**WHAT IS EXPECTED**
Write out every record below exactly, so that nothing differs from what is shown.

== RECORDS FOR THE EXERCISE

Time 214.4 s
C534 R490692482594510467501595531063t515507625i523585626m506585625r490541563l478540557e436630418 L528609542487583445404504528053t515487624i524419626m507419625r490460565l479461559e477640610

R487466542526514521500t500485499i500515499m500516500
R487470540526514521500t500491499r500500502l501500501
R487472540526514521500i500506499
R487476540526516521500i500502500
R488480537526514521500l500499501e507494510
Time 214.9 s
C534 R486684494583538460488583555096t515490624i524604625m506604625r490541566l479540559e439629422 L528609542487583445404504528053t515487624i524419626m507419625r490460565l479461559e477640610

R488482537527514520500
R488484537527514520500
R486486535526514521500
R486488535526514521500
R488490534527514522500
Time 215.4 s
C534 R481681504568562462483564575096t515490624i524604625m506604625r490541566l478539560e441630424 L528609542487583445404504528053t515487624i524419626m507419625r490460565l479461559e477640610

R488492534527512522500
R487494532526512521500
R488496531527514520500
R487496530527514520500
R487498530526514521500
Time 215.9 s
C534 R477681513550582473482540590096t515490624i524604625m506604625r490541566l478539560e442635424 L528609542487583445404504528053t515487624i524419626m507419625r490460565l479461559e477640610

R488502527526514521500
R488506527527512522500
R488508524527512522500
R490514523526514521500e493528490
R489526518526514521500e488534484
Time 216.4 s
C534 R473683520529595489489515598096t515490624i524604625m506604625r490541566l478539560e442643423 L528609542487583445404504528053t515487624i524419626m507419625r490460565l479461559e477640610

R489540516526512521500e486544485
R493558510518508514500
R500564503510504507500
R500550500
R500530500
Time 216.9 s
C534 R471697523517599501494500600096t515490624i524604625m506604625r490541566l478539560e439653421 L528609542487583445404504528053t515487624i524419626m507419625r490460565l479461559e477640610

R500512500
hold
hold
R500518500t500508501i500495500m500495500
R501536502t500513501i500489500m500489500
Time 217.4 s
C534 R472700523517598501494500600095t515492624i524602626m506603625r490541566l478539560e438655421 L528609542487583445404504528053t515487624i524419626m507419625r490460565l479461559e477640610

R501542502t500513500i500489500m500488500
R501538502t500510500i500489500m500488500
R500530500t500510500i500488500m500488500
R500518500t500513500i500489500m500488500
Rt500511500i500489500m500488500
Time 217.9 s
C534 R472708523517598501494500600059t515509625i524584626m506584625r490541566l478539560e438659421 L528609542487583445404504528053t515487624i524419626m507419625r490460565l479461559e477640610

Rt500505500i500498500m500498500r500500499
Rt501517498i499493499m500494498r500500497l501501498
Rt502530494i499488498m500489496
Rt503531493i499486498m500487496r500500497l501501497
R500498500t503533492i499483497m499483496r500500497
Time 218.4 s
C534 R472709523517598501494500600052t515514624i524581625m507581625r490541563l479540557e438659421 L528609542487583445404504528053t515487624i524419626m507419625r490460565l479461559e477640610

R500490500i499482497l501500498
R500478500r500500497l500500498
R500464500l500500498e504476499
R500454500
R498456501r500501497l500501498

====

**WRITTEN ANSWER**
Time 214.4 s
C534 R490692482594510467501595531063t515507625i523585626m506585625r490541563l478540557e436630418 L528609542487583445404504528053t515487624i524419626m507419625r490460565l479461559e477640610

R487466542526514521500t500485499i500515499m500516500
R487470540526514521500t500491499r500500502l501500501
R487472540526514521500i500506499
R487476540526516521500i500502500
R488480537526514521500l500499501e507494510
Time 214.9 s
C534 R486684494583538460488583555096t515490624i524604625m506604625r490541566l479540559e439629422 L528609542487583445404504528053t515487624i524419626m507419625r490460565l479461559e477640610

R488482537527514520500
R488484537527514520500
R486486535526514521500
R486488535526514521500
R488490534527514522500
Time 215.4 s
C534 R481681504568562462483564575096t515490624i524604625m506604625r490541566l478539560e441630424 L528609542487583445404504528053t515487624i524419626m507419625r490460565l479461559e477640610

R488492534527512522500
R487494532526512521500
R488496531527514520500
R487496530527514520500
R487498530526514521500
Time 215.9 s
C534 R477681513550582473482540590096t515490624i524604625m506604625r490541566l478539560e442635424 L528609542487583445404504528053t515487624i524419626m507419625r490460565l479461559e477640610

R488502527526514521500
R488506527527512522500
R488508524527512522500
R490514523526514521500e493528490
R489526518526514521500e488534484
Time 216.4 s
C534 R473683520529595489489515598096t515490624i524604625m506604625r490541566l478539560e442643423 L528609542487583445404504528053t515487624i524419626m507419625r490460565l479461559e477640610

R489540516526512521500e486544485
R493558510518508514500
R500564503510504507500
R500550500
R500530500
Time 216.9 s
C534 R471697523517599501494500600096t515490624i524604625m506604625r490541566l478539560e439653421 L528609542487583445404504528053t515487624i524419626m507419625r490460565l479461559e477640610

R500512500
hold
hold
R500518500t500508501i500495500m500495500
R501536502t500513501i500489500m500489500
Time 217.4 s
C534 R472700523517598501494500600095t515492624i524602626m506603625r490541566l478539560e438655421 L528609542487583445404504528053t515487624i524419626m507419625r490460565l479461559e477640610

R501542502t500513500i500489500m500488500
R501538502t500510500i500489500m500488500
R500530500t500510500i500488500m500488500
R500518500t500513500i500489500m500488500
Rt500511500i500489500m500488500
Time 217.9 s
C534 R472708523517598501494500600059t515509625i524584626m506584625r490541566l478539560e438659421 L528609542487583445404504528053t515487624i524419626m507419625r490460565l479461559e477640610

Rt500505500i500498500m500498500r500500499
Rt501517498i499493499m500494498r500500497l501501498
Rt502530494i499488498m500489496
Rt503531493i499486498m500487496r500500497l501501497
R500498500t503533492i499483497m499483496r500500497
Time 218.4 s
C534 R472709523517598501494500600052t515514624i524581625m507581625r490541563l479540557e438659421 L528609542487583445404504528053t515487624i524419626m507419625r490460565l479461559e477640610

R500490500i499482497l501500498
R500478500r500500497l500500498
R500464500l500500498e504476499
R500454500
R498456501r500501497l500501498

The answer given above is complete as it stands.